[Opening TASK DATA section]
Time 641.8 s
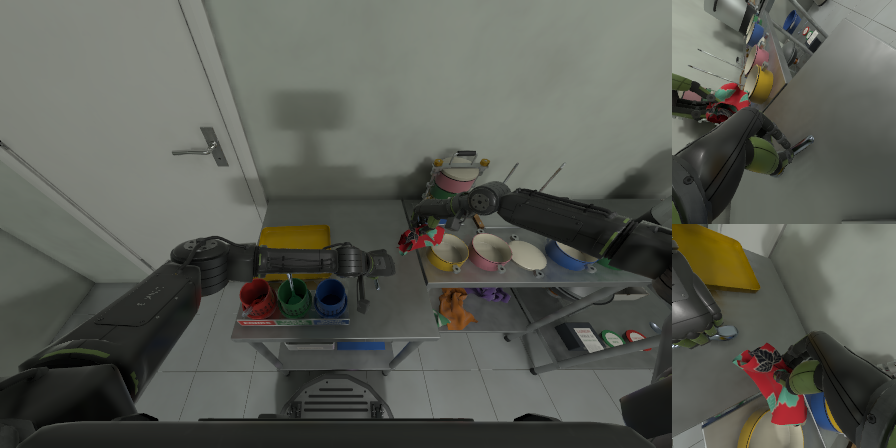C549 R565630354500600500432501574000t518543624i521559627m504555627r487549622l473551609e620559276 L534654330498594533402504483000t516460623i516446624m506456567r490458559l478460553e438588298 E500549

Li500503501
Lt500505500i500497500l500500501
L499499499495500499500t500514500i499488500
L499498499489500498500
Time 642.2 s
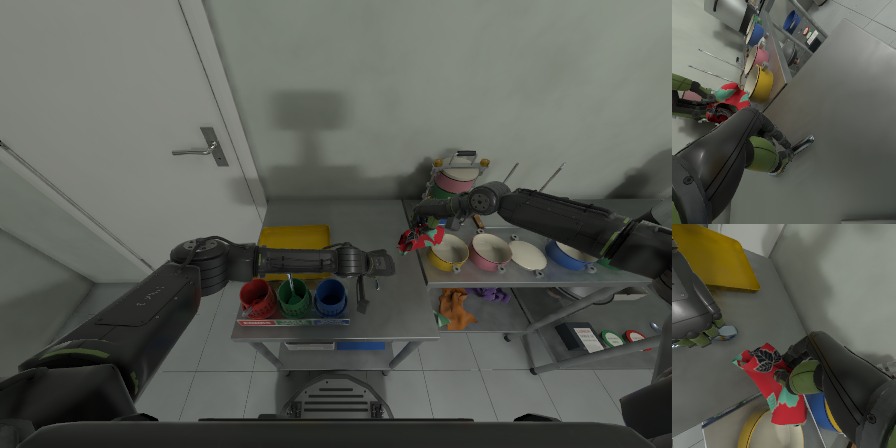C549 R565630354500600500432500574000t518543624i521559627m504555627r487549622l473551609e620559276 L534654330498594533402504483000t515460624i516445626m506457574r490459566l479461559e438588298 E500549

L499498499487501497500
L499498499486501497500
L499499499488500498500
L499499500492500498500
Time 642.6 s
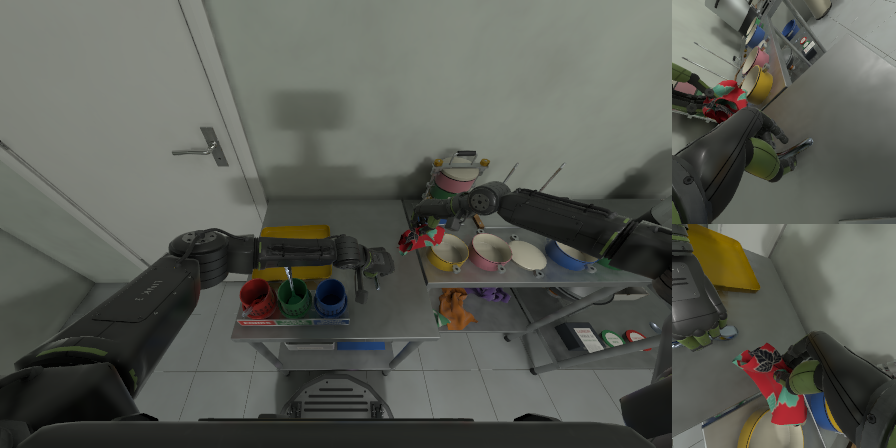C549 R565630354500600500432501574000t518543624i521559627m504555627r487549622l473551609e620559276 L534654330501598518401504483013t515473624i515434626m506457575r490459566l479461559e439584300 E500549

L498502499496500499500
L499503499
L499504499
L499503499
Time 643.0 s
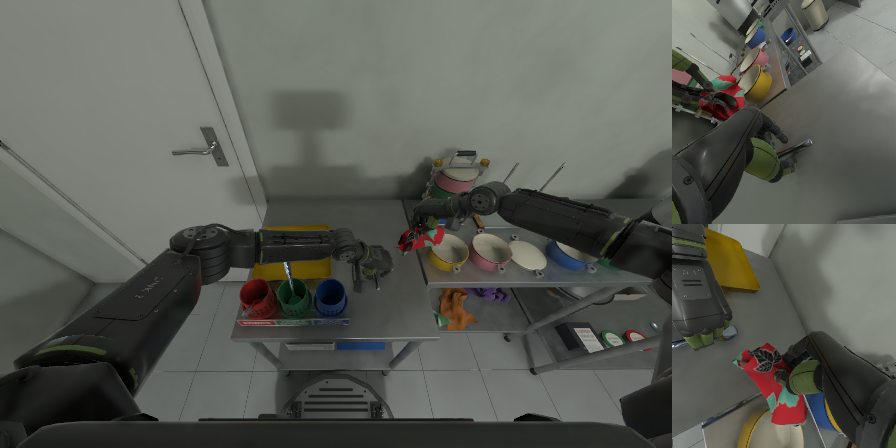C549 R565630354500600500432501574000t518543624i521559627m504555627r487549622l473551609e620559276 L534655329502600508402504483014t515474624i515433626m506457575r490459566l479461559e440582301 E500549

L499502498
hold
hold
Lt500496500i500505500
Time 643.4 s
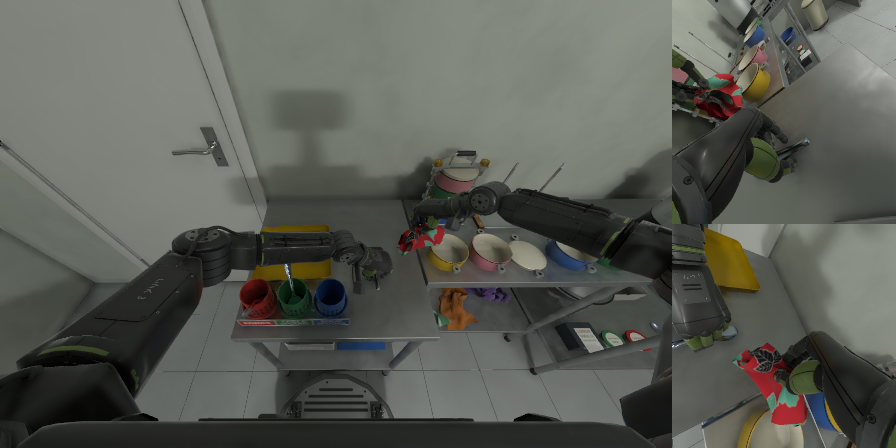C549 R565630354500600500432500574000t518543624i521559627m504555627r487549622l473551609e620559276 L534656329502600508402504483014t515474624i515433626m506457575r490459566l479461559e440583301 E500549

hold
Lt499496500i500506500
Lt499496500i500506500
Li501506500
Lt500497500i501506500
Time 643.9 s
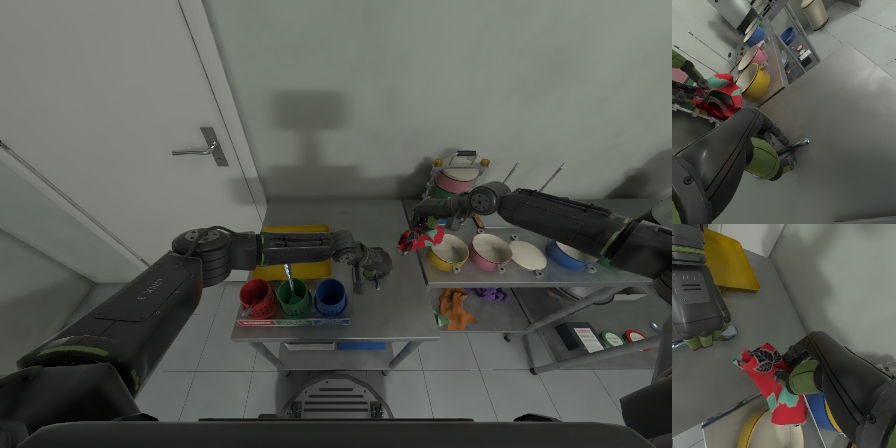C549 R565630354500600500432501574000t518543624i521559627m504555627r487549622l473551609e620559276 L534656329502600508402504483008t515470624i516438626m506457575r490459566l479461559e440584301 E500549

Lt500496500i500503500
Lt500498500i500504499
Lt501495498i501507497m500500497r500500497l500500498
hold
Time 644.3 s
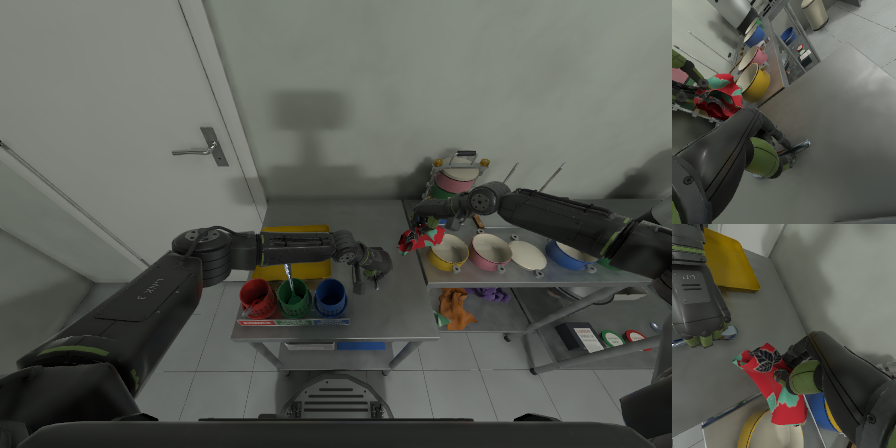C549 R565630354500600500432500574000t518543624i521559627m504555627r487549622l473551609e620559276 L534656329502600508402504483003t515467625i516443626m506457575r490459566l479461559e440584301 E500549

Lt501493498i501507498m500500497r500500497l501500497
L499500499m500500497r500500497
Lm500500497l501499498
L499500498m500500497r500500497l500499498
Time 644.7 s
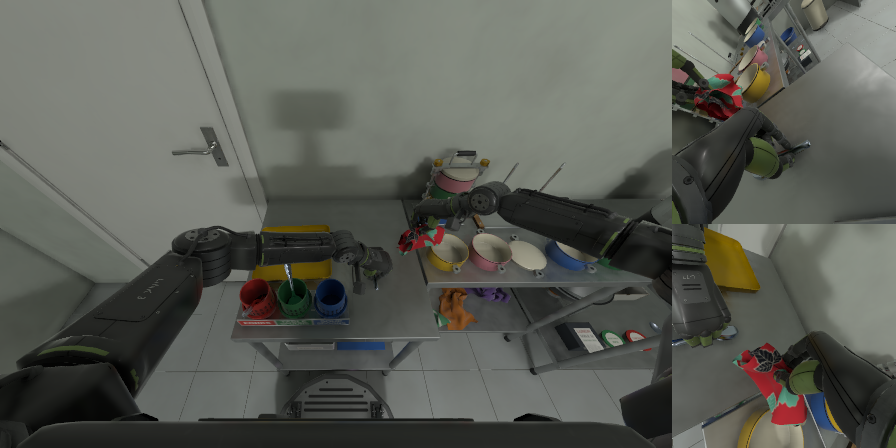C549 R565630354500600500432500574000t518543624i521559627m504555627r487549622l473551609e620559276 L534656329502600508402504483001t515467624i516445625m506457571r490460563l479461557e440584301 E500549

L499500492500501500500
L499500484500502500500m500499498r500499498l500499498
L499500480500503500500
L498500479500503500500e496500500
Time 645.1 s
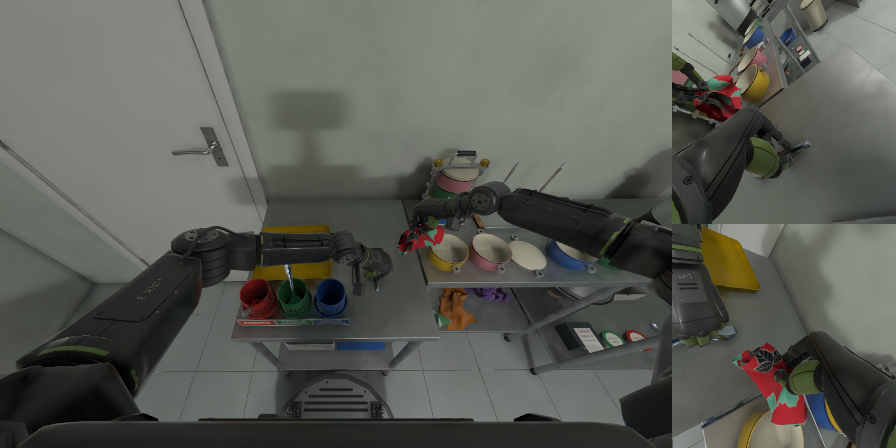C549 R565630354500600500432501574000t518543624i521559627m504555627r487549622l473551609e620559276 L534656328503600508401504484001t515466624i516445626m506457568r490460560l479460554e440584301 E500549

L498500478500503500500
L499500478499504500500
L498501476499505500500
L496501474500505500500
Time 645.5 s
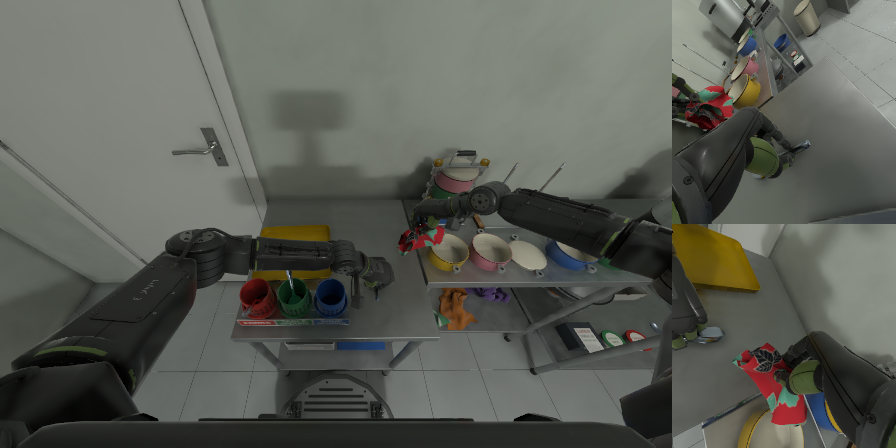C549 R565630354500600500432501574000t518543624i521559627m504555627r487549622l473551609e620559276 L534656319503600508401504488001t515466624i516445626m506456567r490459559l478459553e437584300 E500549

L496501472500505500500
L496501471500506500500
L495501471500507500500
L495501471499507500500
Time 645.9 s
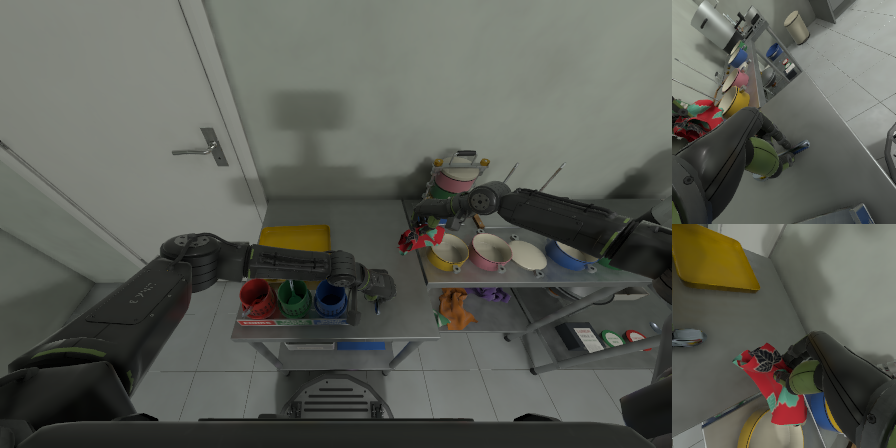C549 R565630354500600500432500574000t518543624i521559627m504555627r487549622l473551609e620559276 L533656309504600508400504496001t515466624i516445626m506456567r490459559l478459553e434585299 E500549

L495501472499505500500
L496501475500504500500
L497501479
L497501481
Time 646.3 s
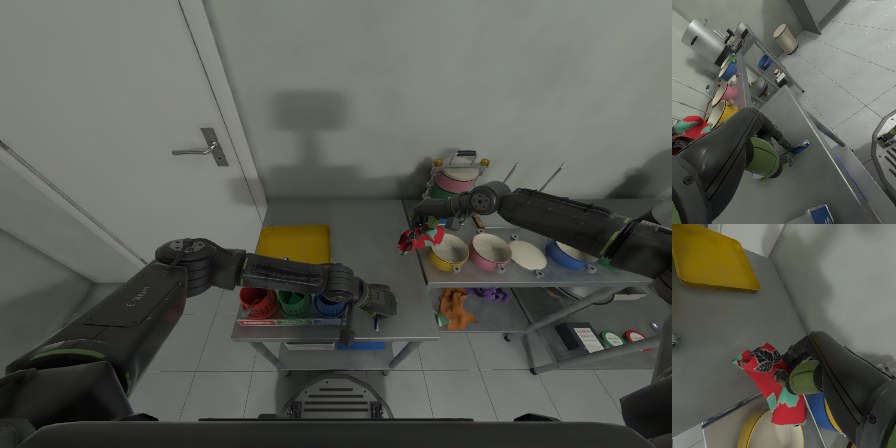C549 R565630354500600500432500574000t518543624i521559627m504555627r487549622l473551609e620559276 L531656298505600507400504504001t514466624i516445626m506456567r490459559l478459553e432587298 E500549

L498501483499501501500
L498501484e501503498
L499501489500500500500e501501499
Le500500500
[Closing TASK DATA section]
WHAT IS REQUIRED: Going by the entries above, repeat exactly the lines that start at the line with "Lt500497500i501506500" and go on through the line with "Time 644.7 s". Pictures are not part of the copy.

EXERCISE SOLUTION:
Lt500497500i501506500
Time 643.9 s
C549 R565630354500600500432501574000t518543624i521559627m504555627r487549622l473551609e620559276 L534656329502600508402504483008t515470624i516438626m506457575r490459566l479461559e440584301 E500549

Lt500496500i500503500
Lt500498500i500504499
Lt501495498i501507497m500500497r500500497l500500498
hold
Time 644.3 s
C549 R565630354500600500432500574000t518543624i521559627m504555627r487549622l473551609e620559276 L534656329502600508402504483003t515467625i516443626m506457575r490459566l479461559e440584301 E500549

Lt501493498i501507498m500500497r500500497l501500497
L499500499m500500497r500500497
Lm500500497l501499498
L499500498m500500497r500500497l500499498
Time 644.7 s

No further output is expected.